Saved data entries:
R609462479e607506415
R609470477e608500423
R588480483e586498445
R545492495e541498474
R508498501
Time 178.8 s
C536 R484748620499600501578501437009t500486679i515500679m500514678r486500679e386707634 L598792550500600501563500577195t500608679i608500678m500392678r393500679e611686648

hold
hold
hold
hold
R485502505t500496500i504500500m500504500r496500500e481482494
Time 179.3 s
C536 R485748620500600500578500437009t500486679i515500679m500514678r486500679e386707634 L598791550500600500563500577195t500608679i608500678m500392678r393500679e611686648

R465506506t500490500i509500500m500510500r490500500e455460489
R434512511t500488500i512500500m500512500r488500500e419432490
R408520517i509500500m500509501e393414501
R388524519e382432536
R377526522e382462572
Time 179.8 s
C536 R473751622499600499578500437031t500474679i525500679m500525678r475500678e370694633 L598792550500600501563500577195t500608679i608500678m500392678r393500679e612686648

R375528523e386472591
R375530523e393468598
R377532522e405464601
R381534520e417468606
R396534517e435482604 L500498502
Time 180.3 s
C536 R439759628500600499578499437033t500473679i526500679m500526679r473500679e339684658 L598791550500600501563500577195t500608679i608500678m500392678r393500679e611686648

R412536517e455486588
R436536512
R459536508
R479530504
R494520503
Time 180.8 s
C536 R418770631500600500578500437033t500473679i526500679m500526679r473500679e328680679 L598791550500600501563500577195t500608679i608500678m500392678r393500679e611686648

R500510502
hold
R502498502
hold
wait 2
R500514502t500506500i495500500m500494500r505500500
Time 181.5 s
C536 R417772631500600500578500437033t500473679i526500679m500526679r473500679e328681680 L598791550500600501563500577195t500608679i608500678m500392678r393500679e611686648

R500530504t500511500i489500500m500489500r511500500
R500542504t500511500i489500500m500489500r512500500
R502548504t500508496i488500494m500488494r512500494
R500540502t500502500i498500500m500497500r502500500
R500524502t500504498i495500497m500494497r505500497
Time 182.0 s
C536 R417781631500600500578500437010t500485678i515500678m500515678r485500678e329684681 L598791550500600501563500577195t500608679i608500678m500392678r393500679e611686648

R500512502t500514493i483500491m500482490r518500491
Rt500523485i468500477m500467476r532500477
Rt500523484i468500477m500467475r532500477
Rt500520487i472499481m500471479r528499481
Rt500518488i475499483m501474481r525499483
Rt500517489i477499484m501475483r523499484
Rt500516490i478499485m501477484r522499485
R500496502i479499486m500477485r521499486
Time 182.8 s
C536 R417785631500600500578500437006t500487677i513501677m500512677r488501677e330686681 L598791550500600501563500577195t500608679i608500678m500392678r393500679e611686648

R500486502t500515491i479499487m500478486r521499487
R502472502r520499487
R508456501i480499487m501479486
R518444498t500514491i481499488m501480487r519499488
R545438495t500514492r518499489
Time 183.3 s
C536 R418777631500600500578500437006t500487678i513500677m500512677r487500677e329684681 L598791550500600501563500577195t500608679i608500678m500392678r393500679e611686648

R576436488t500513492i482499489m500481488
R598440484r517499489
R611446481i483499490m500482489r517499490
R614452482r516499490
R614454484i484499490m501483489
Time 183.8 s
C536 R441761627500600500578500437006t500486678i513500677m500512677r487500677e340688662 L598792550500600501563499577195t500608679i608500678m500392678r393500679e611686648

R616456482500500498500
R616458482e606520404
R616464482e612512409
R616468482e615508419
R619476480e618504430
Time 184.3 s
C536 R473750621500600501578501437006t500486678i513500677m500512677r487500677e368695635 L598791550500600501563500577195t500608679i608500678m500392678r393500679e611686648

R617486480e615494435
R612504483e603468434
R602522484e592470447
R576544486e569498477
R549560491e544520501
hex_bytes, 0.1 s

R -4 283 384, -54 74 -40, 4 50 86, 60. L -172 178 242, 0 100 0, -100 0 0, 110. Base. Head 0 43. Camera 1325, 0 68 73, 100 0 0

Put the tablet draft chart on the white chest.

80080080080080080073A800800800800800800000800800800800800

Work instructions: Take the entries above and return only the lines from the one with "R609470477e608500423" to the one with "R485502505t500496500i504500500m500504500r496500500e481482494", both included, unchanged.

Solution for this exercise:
R609470477e608500423
R588480483e586498445
R545492495e541498474
R508498501
Time 178.8 s
C536 R484748620499600501578501437009t500486679i515500679m500514678r486500679e386707634 L598792550500600501563500577195t500608679i608500678m500392678r393500679e611686648

hold
hold
hold
hold
R485502505t500496500i504500500m500504500r496500500e481482494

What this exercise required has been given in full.